Das Internet vergisst nie

Auch nach dem neuen Datenschutz keine Löschung von Google-Suchergebnis

Veröffentlicht am: 19.09.2018
Von: ROSE & PARTNER Rechtsanwälte Steuerberater
Lesedauer:

Auch nach dem neuen Datenschutz keine Löschung von Google-Suchergebnis

Ein Beitrag von Danny Böhm

Was einmal im Internet landet, bleibt dort auch – so lautet eine gängige Annahme. Ein Mann musste dies nun persönlich erfahren. In den Google-Suchergebnissen finden sich Informationen über seinen lange Zeit zurückliegenden Gesundheitszustand, die nicht gelöscht werden müssen. Gibt es denn kein „Recht auf Vergessenwerden“ in der DSGVO?

Informationsbedürfnis und der Datenschutz: Ein ewiger Zwist

Der Mann war der Geschäftsführer einer nicht unbekannten gemeinnützigen Organisation. 2011 wies sie ein enormes finanzielles Defizit auf und geriet in die Schlagzeilen der Presse. Wegen seiner gesundheitsbedingten Krankmeldung wurde mit namentlicher Nennung über ihn berichtet. Wird der Name bei Google gesucht, dann erschienen auch im Jahr 2018 noch fünf Links mit den entsprechenden Nachrichten auf Presseportalen. Dagegen klagte der Mann vor Gericht.

Das Landgericht wie auch das Oberlandesgericht in Frankfurt wiesen die Klage ab. Zwar müsse der amerikanische Internetriese den Datenschutz gemäß der Datenschutzgrundverordnung beachten. Im behandelten Fall überwiege die Kommunikationsfreiheit des Konzerns der Informationellen Selbstbestimmung des Klägers. Bezuggenommen wurde bei der Beurteilung des Falles auf das wegweisende Urteil des EuGHs aus dem Jahr 2014, in dem das „Recht auf Vergessenwerden“ entwickelt wurde. Inzwischen ist das Löschungsrecht in Art. 17 DSGVO gesetzlich normiert. Rechtskräftig ist das Urteil noch nicht. Die Revision zum BGH ist wegen grundsätzlicher Bedeutung für den Datenschutz zugelassen worden.

Unter besonderen Umständen kann man beim Datenschutz vergessen werden

Bei einem Löschungsanspruch nach der DSGVO muss das informationelle Selbstbestimmungsrecht des Einzelnen mit der Kommunikationsfreiheit des Suchmaschinenbetreibers abgewogen werden. Durch die Bereitstellung der Links auf der Suchmaschine werden sensible Informationen über den Gesundheitszustand des ehemaligen Geschäftsführers einer großen Anzahl von Menschen preisgegeben. Dieser Schutz gehe allerdings nur bis zur Grenze der Erforderlichkeit.

Zwar müssen Suchmaschinenbetreiber in ihrer besonderen Stellung dann handeln, wenn sie einen konkreten Hinweis bekommen. In diesem Fall fehle es allerdings an einer Rechtsverletzung. Es komme auch nach Inkrafttreten der DSGVO immer auf eine Einzelfallabwägung zwischen den Interessen des Betroffenen und dem Öffentlichkeitsinteresse.

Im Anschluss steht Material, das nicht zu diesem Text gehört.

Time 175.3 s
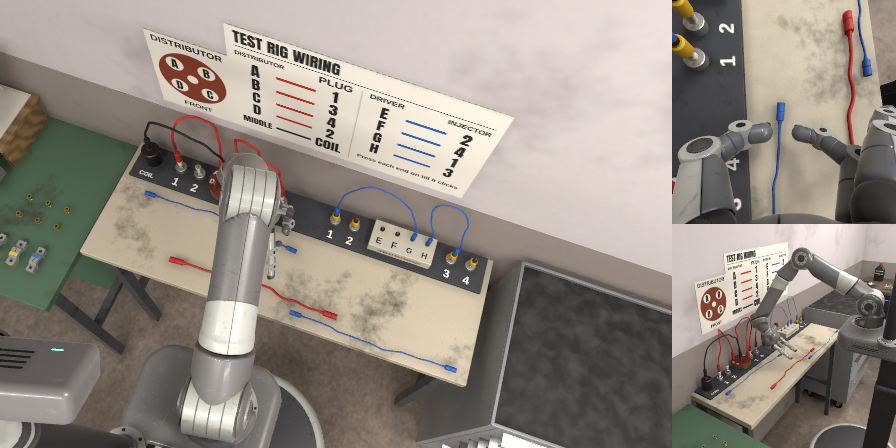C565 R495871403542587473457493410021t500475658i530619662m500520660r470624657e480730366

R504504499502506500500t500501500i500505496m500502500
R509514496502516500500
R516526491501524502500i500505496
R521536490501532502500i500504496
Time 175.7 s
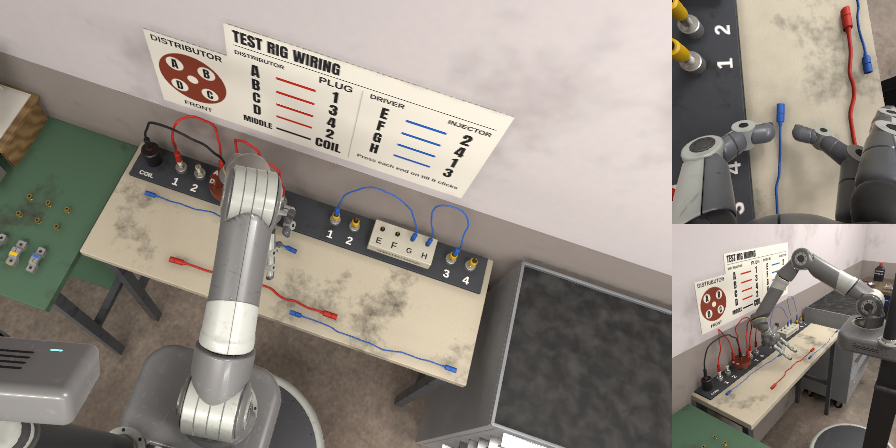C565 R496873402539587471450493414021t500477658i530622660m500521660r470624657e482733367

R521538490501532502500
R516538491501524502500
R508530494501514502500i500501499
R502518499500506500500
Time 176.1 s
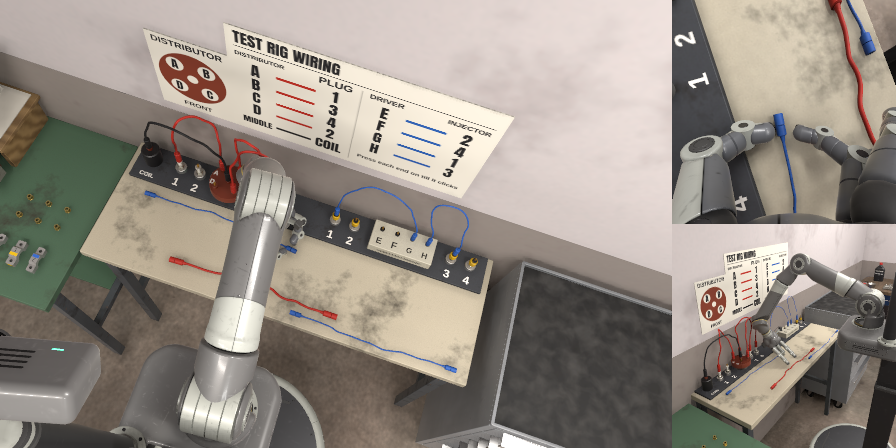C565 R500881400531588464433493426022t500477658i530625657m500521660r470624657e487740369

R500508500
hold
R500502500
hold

Im konkreten Fall entschieden die Richter zugunsten der Suchmaschine. Die Berichterstattung aus 2011 sei rechtmäßig gewesen. Die Öffentlichkeit hätte ein Interesse an seinem Gesundheitszustand gehabt. Immerhin war dies der Grund, warum er seine geschäftsführende Tätigkeit nicht mehr wahrnehmen konnte. Das früher vom EuGH zugesprochene "Recht auf Vergessenwerden" könne bei einem überwiegenden persönlichen Interesse wie im konkreten Fall nicht angewandt werden.

Es gibt keine schlechte PR – oder vielleicht doch?

Mit der Einführung der DSGVO müssen noch viele Fälle vor Gericht geklärt werden, damit sich eine gefestigte Rechtsprechung für die Praxis ergibt. Ob sich die Ansicht der Frankfurt Richter durchsetzt, wird in letzter Instanz der EuGH zu entscheiden haben. 

Fest steht, dass unliebsame Berichterstattung nur solange hingenommen werden muss, wie das Berichterstattungsinteresse im Einzelfall überwiegt. Rechtswidrige Eingriffe können hingegen vor Gericht abgewehrt werden. Hierfür steht den Betroffenen neben dem Datenschutzrecht auch das Persönlichkeits- bzw. Unternehmenspersönlichkeitsrecht zur Verfügung.